编程要求

任务说明:对本地数据集/data/bigfiles/nba_data_all.csv进行读取,完成清洗。具体要求如下:

  1. 过滤重复数据。

  2. 对字段身高player_ht进行计算,将英尺转为厘米单位,转换公式为:1英尺=30.48厘米1英寸=2.54厘米1英尺=12英寸,如:七尺一寸 7-1 -> 7 * 30.48 + 1 * 2.54 = 215.90cm;结果保留两位小数,并加上单位cm

  3. 对字段体重player_wt进行计算,将英镑转为公斤单位,转换公式为:1英镑 = 0.4536公斤,如:260lb -> 260 * 0.4536 = 117.93kg;结果保留两位小数,并加上单位kg

  4. 将国籍country中的括号[]或空值替换为:字符串"Unknown"

  5. 将大学college、高中high_school、球队名称last_team_name中所有的空值补充上字符串"Unknown"

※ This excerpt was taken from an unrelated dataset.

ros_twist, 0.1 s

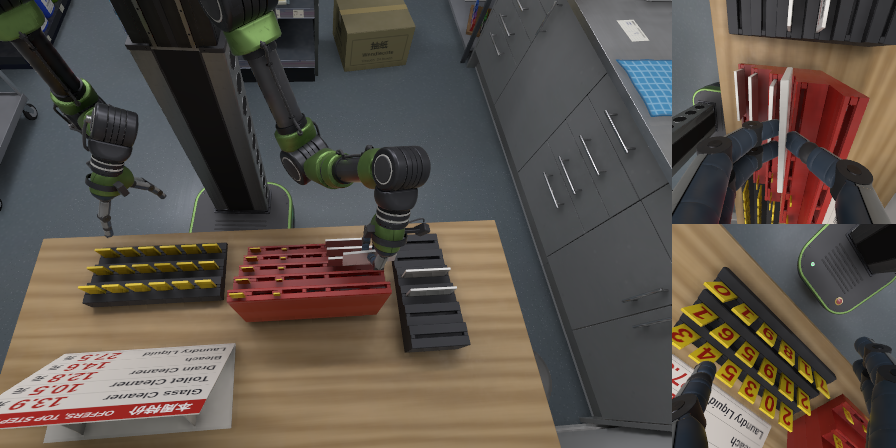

  6. 将字段同届排名rank_year进行优化,如:2010 (71) -> 2010-71

  7. 将字段 PTS | TRB | AST | FG | FG3 | FT| EFG | PER| WS中数据值为省略符号-或空值数据替换为:数字0.0

  8. 将首秀时间firstTime与退役时间lastTime中所有的空值替换为"9999-99-99"

MySQL数据库连接信息

账号: root 密码:123123 地址:127.0.0.1 端口:3306

最终将清洗完成的数据根据字段id升序排列,存储到 MySQL 中 work 库下的 nba_data 表中(已创建),表结构信息如下:

import org.apache.spark.sql.{DataFrame, SaveMode, SparkSession}

object First_Question {
    def main(args: Array[String]): Unit = {

        val spark: SparkSession = SparkSession
                .builder()
                .appName("First_Question")
                .master("local[*]")
                .getOrCreate()
        /******************* Begin *******************/
        // 1.读取采集的数据创建临时视图表
         spark.read
                .format("org.apache.spark.sql.execution.datasources.csv.CSVFileFormat")
                .option("header", value = true)
                .load("file:///data/bigfiles/nba_data_all.csv")
                .createOrReplaceTempView("data")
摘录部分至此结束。